Eu compreendi don Juan melhor do que poderia ter pensado. Viajar para aquele mundo sempre significou para mim, em um nível energético, um impulso de energia escura. Eu até havia pensado nisso nesses termos, muito antes de don Juan expressar sua declaração.
“O que podemos fazer a respeito?”, perguntei.
“Não podemos ter relações com eles”, respondeu, “e ainda assim não podemos nos afastar deles. Minha solução tem sido pegar a energia deles, mas não ceder à influência deles. Isso é conhecido como a espreita final. Ela é feita sustentando a intenção inabalável de liberdade, mesmo que nenhum feiticeiro saiba o que a liberdade realmente é.”
“Você pode me explicar, don Juan, por que os feiticeiros têm que tirar energia do reino dos seres inorgânicos?”

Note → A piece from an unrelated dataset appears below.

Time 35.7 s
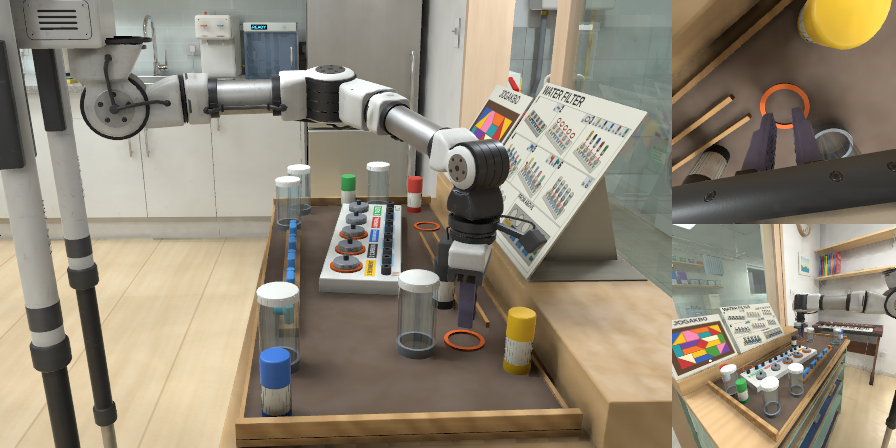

“Não há outra energia viável para os feiticeiros. Para manobrar o ponto de encaixe da maneira que o fazem, os feiticeiros precisam de uma quantidade desmedida de energia.”
Lembrei-o de sua própria declaração: que um reposicionamento de energia é necessário para poder sonhar.
“Isso está correto”, ele respondeu. “Para começar a sonhar, os feiticeiros precisam redefinir suas premissas e economizar sua energia, mas essa redefinição é válida apenas para ter a energia necessária para configurar o sonhar. Voar para outros reinos, ver energia, forjar o corpo energético, etc., etc., é outra questão. Para essas manobras, os feiticeiros precisam de grandes quantidades de energia escura e alienígena.”
“Mas como eles a tiram do mundo dos seres inorgânicos?”
“Pelo mero ato de ir a esse mundo. Todos os feiticeiros de nossa linhagem têm que fazer isso. No entanto, nenhum de nós é idiota o suficiente para fazer o que você fez. Mas isso é porque nenhum de nós tem suas inclinações.”
Don Juan me mandou para casa para ponderar o que ele havia me revelado. Eu tinha perguntas infinitas, mas ele não quis ouvir nenhuma delas.
“Todas as perguntas que você tem, você pode responder a si mesmo,” ele disse enquanto se despedia de mim com a mão.